Autoencoders and latent space fragmentation – VII – face images from statistical z-points within the latent space region of CelebA

I continue with my analysis of the z-point and latent vector distribution a trained Autoencoder creates in its latent space for CelebA images. These images show human faces. To make the Autoencoder produce new face images from statistically generated latent vectors is a problem. See some previous posts in this series for reasons.

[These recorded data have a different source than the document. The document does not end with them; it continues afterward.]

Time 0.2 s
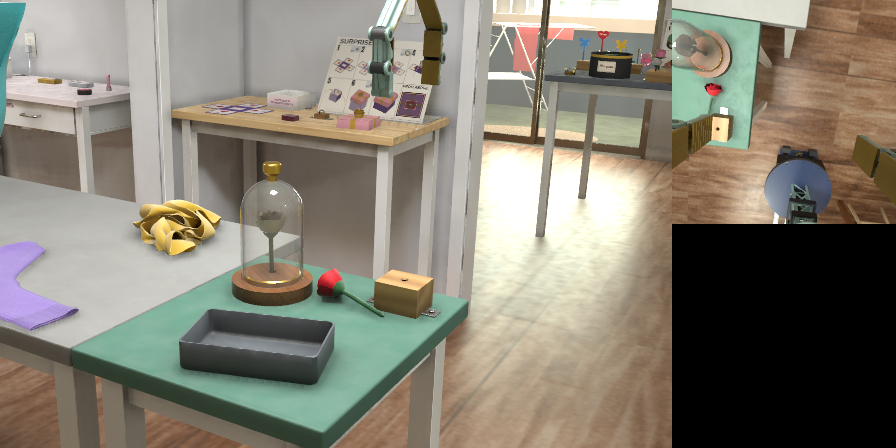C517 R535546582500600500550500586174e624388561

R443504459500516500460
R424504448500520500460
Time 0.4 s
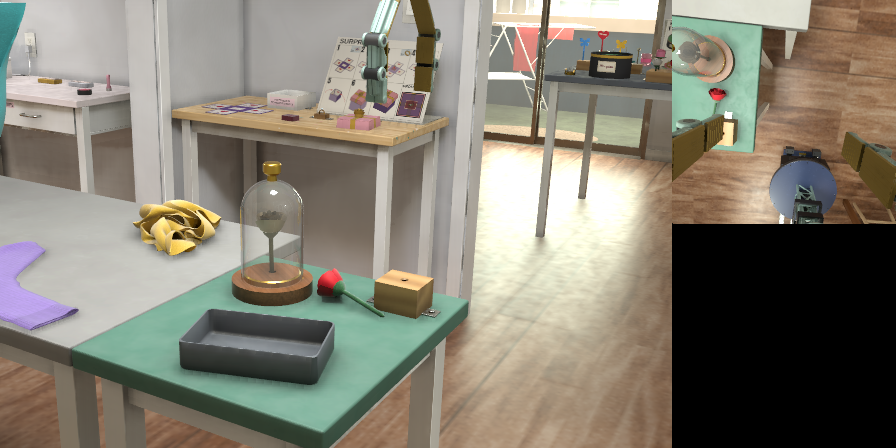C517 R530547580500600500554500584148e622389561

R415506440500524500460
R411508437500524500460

Autoencoders and latent space fragmentation – I – Encoder, Decoder, latent space
Autoencoders and latent space fragmentation – II – number distributions of latent vector components
Autoencoders and latent space fragmentation – III – correlations of latent vector components
Autoencoders and latent space fragmentation – IV – CelebA and statistical vector distributions in the surroundings of the latent space origin
Autoencoders and latent space fragmentation – V – reconstruction of human face images from simple statistical z-point-distributions?

These problems are critical for a generative usage of standard Autoencoders. Generative tasks in Machine Learning very often depend on a clear and understandable structure of the latent space regions an Encoder/Decoder pair uses. In general we would like to create statistical latent vectors such that a reasonable object creation (here: image creation) is guaranteed. In the last post

Autoencoders and latent space fragmentation – VI – image creation from z-points along paths in selected coordinate planes of the latent space

we saw that we at least get some clear face features when we make use of some basic information about the shape and location of the z-point distribution for the images the AE was trained with. This distribution is specific for an Autoencoder, the image set used and details of the training run. In our case the z-point distribution could be analyzed by rather simple methods after the training of an AE with CelebA images had been concluded. The number distribution curves per vector component revealed value limits per latent vector component. The core of the z-point distribution itself appeared to occupy a single and rather compact sub-volume inside the latent space. (The exact properties depend on the AE’s layer structure and the training run.) Of the N=256 dimensions of our latent space only a few determined the off-origin position of the center of the z-point distribution’s core. This multidimensional core had an overall ellipsoidal shape. We could see this both from the Gaussian like number distributions for the components and more directly from projections onto 2-dimensional coordinate planes.

As long as we kept the statistical values for artificial latent vector components within the value ranges set by the distribution’s core our chances that the AE’s Decoder produced images with new and clearly visible faces rose significantly. So far we have only used z-points along defined paths crossing the distributions core. In this post I will vary the components of our statistically created latent vectors a bit more freely. This will again show us that component correlations are important.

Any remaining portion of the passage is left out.